Norell, of the University of Mississippi, has also tried to make her office hours more accessible. While teaching at a community college in Tennessee, her first assignment of every semester was for students to find her office and send her a selfie next to it. This way, she could begin learning students’ names and they would already feel comfortable coming to her office.
At the beginning of the year, Denial walks her students at Knox College from her classroom to her office so they know where to go when they come to office hours. She has also worked to make her office space more inviting — she set up a loveseat, hung up artwork that talks about inclusivity, pinned buttons to a board on her door describing her identity and put up a whiteboard outside for students to leave messages.
Professors should “put themselves in the shoes of someone for whom college is a brand new and bewildering experience,” Denial says. “Imagine what that would feel like and how that might condition someone’s responses to things that seem obvious and inconsequential to someone else.”
Instructors have also started moving office hours out of their offices.
Norell, for instance, will sometimes tell her students that she’s at the campus Starbucks or in the library working and to come find her there with questions. This lowers the bar, she says, and makes the meeting feel less intimidating. “It doesn’t feel like a thing,” she says. “I’m just kind of hanging out where people are hanging out.”

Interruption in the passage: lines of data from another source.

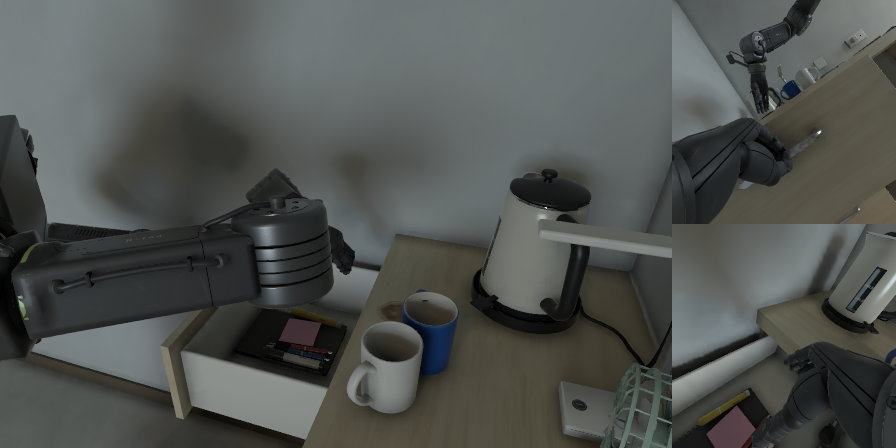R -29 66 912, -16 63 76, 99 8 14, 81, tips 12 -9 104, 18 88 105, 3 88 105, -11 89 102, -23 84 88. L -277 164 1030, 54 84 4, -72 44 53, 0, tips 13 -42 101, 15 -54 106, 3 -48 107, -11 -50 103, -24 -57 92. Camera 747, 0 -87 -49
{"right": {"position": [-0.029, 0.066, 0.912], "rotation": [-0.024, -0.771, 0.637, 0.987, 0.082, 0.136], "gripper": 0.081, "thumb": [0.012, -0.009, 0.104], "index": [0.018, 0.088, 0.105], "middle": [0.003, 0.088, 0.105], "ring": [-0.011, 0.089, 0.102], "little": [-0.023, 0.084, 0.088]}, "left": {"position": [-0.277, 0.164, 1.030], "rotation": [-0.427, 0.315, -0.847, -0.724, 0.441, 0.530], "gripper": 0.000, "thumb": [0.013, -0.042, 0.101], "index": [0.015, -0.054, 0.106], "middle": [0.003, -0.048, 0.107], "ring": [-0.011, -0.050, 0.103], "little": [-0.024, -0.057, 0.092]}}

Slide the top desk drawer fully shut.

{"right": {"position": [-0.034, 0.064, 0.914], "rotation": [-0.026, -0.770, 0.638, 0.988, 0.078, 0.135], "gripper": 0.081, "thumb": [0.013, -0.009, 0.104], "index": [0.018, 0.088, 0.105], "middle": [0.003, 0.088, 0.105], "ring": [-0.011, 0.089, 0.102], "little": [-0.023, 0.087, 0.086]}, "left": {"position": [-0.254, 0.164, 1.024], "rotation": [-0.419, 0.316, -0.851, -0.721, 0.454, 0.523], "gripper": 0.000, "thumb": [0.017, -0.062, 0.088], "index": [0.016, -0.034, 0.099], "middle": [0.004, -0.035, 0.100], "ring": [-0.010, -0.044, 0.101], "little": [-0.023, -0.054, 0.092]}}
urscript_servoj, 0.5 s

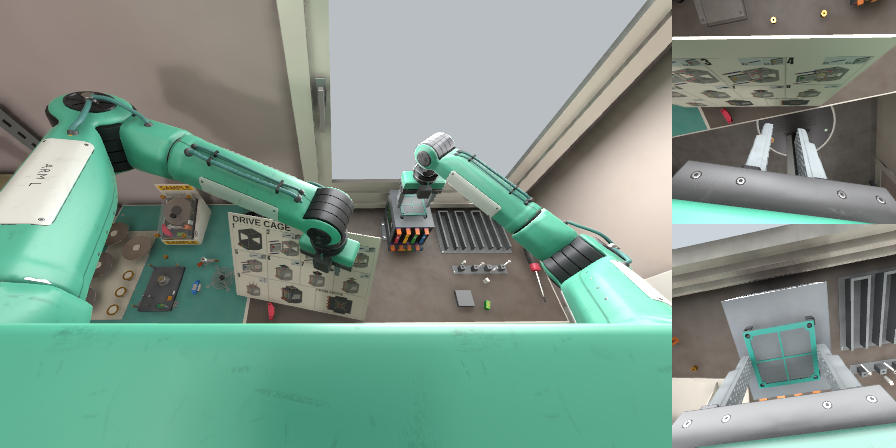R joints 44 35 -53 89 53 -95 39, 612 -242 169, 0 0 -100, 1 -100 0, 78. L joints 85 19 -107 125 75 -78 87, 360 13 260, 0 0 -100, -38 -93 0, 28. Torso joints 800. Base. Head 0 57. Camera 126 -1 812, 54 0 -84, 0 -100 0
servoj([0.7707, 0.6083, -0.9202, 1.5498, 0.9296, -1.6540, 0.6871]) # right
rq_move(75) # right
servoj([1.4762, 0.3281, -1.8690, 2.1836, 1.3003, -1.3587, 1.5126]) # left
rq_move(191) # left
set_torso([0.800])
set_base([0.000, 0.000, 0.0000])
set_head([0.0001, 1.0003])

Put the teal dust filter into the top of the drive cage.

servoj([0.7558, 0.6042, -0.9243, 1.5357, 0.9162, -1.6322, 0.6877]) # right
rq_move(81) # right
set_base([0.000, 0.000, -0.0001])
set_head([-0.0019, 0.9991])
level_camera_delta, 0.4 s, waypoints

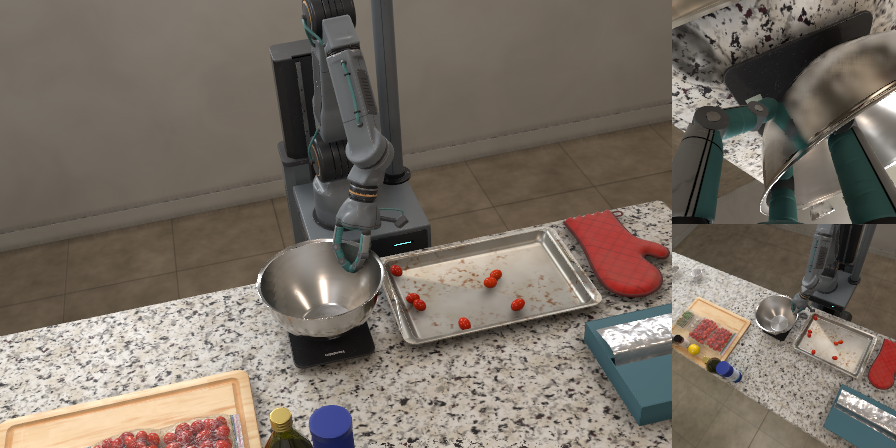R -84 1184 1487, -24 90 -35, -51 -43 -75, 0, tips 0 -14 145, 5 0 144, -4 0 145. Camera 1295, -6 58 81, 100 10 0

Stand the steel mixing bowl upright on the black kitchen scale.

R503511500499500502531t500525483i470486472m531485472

Last year, Lauren Sloane, a biology professor at the State University of New York at Delhi, took her students outside in the snow, where they used colored water to draw diagrams of what they were learning in class. When it hadn’t snowed in a while, she gave them sidewalk chalk, and if the weather was bad, they’d come into a large classroom and draw on poster paper.
Giving them a fun, nontraditional way to learn the content motivated students to engage with the material, Sloane says. She also found that students began teaching each other, which helped them learn better as well.
“I was there to watch them and guide them and ask them questions because if I just tell them what to do, they’re not necessarily going to learn it,” Sloane says. “But if they are working with each other to try and work through things — and asking questions about this or how does this work — then they got the concept and they had fun with it because it was in the snow.”
For Cafferty, building relationships with students is essential to their success both in and outside of class. During his alternative office hours, students typically don’t talk too much about the course material. They tell him about their other classes, professors, research or their lives outside of school. Then, when they have questions related to the content of the class, many seem more comfortable coming to his normal office hours or seeing him after class, he says.
Rachel Davenport, a professor of instruction in Texas State’s biology department, observes a similar trend when she hosts her office hours, which she describes as “chat and hang out time.” She usually sets up her chairs in a circle and has six or seven students show up. They may go over questions from the homework or lecture, but they also talk about Davenport’s research or new restaurants in town.
Connecting with students helps Davenport as well, she says. She can write better letters of recommendation or determine what questions students in the rest of the class might have, even if they don’t attend her office hours. Most of all, though, she says it keeps her motivated and reminds her why she enjoys teaching.
“Even though I would rather catch up on email probably everyday, in the long run, feeling like I’m engaging those students, feeling like they’re enthusiastic and they’re excited to learn, feeling like they’re learning and feeling like I’m helping to boost their career — all of that is probably feeding me in ways that are intangible,” Davenport says. “It’s probably why I keep doing what I’m doing.”